Add TemplateData configuration for how reference names should be generated.
- Mentioned In
- T231754: Request to add a warning for broken/orphaned reference names before saving edit
T169841: Task Request: Change the default ref name produced by visual editor
T215867: Reference auto name uses an existing name
T208981: Reference context doesn't show that the reference is reused, which is confusing if you try to delete and recreate it (converting a re-used basic reference to template citation)
T208781: Visual Editor contravenes long-standing guidelines: numeric reference names
T52568: VisualEditor: Be able to name references manually in the reference dialog
- Mentioned Here
- T52568: VisualEditor: Be able to name references manually in the reference dialog
The ideal system would be to use TemplateData to specify which parameters should be used to generate the name from, but in cases where there is no such data we still need a sensible fallback, and the current system has the advantage of using latin numbers, which work with other languages well.
Another reason to fix this bug: If people are copying wikitext between articles (which happens often enough that enwiki has a bot to look for it), sensibly-named references are easier to figure out what's going on if they copy text with a <ref name="..."/> (resulting in a broken reference in the copied-to article) and are less likely to have name collisions if they copy a reference that includes the full reference body text.
I ran into this earlier today. name=":0" is too generic and easily causes problems when bringing in content from another page (both in wikitext and through VE) because it is basically guaranteed to conflict if both pages had at least one VE-generated citation.
One small improvement we could make is use simple hash.
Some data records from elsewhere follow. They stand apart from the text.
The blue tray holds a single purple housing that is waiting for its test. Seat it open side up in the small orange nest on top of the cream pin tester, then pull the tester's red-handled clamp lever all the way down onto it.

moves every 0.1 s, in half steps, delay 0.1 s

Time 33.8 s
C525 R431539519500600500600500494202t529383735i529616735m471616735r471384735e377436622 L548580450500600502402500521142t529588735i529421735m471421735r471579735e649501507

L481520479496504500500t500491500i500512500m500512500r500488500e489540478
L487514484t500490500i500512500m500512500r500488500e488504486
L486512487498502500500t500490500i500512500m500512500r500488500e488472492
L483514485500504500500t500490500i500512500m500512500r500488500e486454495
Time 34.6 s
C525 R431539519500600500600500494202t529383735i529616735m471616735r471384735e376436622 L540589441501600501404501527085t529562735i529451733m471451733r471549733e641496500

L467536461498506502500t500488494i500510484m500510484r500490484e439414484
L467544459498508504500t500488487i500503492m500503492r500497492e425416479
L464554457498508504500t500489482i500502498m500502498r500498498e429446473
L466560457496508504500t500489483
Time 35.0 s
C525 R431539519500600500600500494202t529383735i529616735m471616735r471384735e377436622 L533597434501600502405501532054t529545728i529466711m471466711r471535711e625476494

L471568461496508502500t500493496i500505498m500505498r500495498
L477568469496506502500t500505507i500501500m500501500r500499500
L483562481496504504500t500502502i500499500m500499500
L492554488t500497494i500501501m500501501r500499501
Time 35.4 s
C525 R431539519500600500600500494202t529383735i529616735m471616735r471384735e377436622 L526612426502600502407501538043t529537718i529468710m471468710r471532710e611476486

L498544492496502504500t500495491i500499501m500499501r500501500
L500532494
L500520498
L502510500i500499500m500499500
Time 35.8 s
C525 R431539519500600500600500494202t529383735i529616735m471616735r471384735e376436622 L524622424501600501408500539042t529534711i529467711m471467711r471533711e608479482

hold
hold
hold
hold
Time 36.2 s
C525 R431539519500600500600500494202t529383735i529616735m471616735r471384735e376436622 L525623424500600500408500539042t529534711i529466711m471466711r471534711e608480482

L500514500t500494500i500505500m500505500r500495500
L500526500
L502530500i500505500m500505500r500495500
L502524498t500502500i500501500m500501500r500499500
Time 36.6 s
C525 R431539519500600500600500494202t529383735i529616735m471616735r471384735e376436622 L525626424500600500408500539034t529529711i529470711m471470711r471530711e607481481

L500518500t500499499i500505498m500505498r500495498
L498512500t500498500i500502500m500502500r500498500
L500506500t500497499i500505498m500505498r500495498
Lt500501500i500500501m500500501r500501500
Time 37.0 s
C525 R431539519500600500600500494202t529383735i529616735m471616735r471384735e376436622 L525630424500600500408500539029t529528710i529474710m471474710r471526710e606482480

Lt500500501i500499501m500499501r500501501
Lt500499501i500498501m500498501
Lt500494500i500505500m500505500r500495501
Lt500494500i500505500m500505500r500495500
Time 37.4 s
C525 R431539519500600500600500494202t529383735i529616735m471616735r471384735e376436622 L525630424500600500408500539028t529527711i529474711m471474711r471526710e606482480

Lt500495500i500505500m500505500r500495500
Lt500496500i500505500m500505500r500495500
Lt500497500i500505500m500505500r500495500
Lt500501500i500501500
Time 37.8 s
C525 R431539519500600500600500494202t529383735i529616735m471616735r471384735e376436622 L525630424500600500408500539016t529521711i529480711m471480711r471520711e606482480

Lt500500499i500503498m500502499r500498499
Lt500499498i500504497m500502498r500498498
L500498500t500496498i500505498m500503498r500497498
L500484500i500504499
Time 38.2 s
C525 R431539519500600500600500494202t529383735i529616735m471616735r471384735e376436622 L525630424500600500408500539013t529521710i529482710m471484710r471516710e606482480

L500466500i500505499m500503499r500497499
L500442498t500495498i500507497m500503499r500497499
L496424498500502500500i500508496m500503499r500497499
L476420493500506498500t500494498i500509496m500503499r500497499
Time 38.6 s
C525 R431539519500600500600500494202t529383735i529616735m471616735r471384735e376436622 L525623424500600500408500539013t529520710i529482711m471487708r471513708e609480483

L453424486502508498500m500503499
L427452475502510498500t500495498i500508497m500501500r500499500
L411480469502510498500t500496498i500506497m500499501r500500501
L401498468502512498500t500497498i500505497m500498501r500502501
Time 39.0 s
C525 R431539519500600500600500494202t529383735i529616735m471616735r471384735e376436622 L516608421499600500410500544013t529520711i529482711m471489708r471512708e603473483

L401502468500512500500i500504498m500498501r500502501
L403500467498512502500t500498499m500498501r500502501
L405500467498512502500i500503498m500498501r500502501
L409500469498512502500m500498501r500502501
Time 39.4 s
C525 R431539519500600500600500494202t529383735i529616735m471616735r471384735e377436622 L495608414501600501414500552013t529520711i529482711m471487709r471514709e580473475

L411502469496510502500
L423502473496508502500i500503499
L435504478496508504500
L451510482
Nothing strong or cryptographic, but something like string-hash.js (5 lines of code).
We can convert the digest number to a string with .toString(36) and produce a short unique string (taking care to check if it already exists, at which point one could add Math.random and hash again).
That takes care of the cross-article conflict problem and is better than starting the count at 0 and using :0 as id (which we currently do – also no idea why there is a colon in the name).
@Anomie, I believe that the colon was chosen because it's in the very small set of (things that can be used) and (characters present on the keyboards of most MediaWiki users). The first requirement explains why it's not all numbers (some non-numeric character is required), and the second explains why it's not a Latin alphabet character.
I agree. We don't (yet) need a system that creates meaningful names, but we need one that doesn't generate likely collisions.
If someone can point me to where the current code lives, I'll write up a patch and submit it.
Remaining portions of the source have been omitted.